2023 年 6 月中旬,香港政府宣布将有限度輸入外來勞工,以應對本地建造、航空、運輸等多個行業及工種勞工短缺的現實。這輪輸入勞工計劃的配額上限爲兩萬人。
原廣州公交車司機傅鳴,生活在珠海的陳芳昱,生活在江門的莊玉華,都是通過這一計劃,拿到了香港機場的聘用通知。
在應聘香港機場的工作之前,陳芳昱在澳門一家眼鏡店做過三年銷售,收入一萬多元,工作相對輕松,晉升空間有限。香港輸入勞工的政策落地後,她看到了勞務公司的招聘告示,通過面試,應聘上香港機場的客服崗位," 大企業,應該有晉升的機會 "。
相較澳門眼鏡店的工作,陳芳昱新工作的收入明顯有提升,三人皆是如此。傅鳴在廣州月收入四五千元,應聘的香港機場牽引車司機崗位,月薪 1.8 萬港币。莊玉華跟陳芳昱一樣,申請的是香港機場的客服類崗位,月收入不低于 1.7 萬港币,她之前在江門的工作工資也是四五千元。
與内地工資水平相比,三人的月薪極其誘人。隻是,與高收入相對應的是高支出。林寶雲在香港做了七八年工地勞工,她幾乎不用支付居住成本,日子過得非常節儉,即便如此," 每月日常開銷也得一萬多港币 "。
去澳門打工的 " 珠海人 "
陳芳昱、傅鳴、莊玉華都在等待香港勞務簽證。
根據政策,内地勞工要應聘香港工作,需通過經商務部批準的 14 家對外勞務企業。陳芳昱在香港機場的工作,首期勞務合同是跟勞務中介公司簽訂的,合同期兩年,她每年要向中介公司支付 4800 元的費用。

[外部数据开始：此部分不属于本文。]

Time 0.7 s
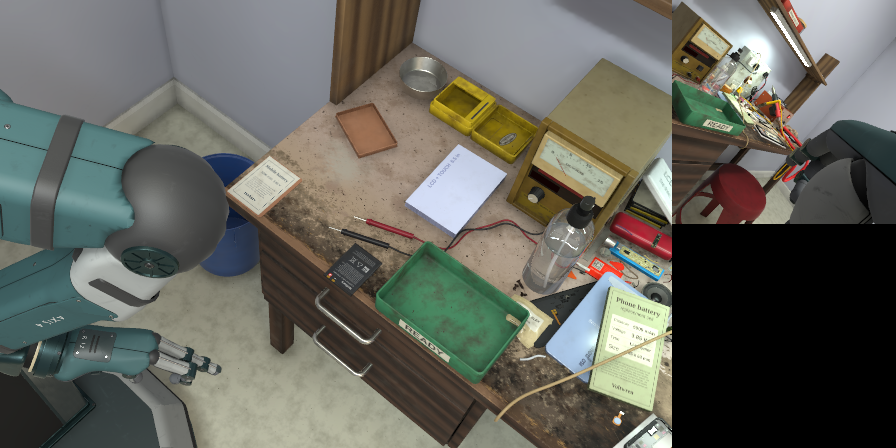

好在,兩年期滿,她可以跟香港機場直接簽訂勞務合同。不同勞務中介收取的費用也各不相同,傅鳴的中介費用高達 1.8 萬元。
根據公開信息,香港機場的勞工輸入計劃,涵蓋 10 個人手短缺特别嚴重的前線工種,包括地勤人員、機坪服務員、機艙服務員、倉務處理員等。
本輪勞工計劃公布後,香港政府也一并提出了" 香港工作、内地居住 " 的即日往返模式。根據規劃,大部分機場外勞會在内地居住,由機管局統籌每日跨境交通接送,但交通費用會由外勞自行承擔。針對建造業工人,建築商可安排工地宿舍或中央宿舍,港府将元朗潭尾小區隔離設施改作中央宿舍,由建造業議會管理。
事實上,準許受聘的外勞放工返回内地居所這一做法,香港參考的是澳門的外勞政策。" 跨境做工 " 在珠海、澳門兩地司空見怪,據澳門勞工事務局統計數字,截至 2023 年 2 月底,澳門約有 15.2 萬名外地雇員,其中來自内地的約 10.6 萬名,占比近七成。澳門海外勞工協會會長林路甯曾透露,撇除居于雇主家的家傭,估計約 85% 來自内地的雇員居于珠海。
剛畢業時,陳芳昱在珠海做電話銷售," 早九晚八,一個月工資五六千 "。幹了幾個月她便辭了職,結婚做了全職主婦,孩子出生後,她通過勞務中介,應聘上澳門眼鏡店的工作," 不想在珠海幹,工資太低了 "。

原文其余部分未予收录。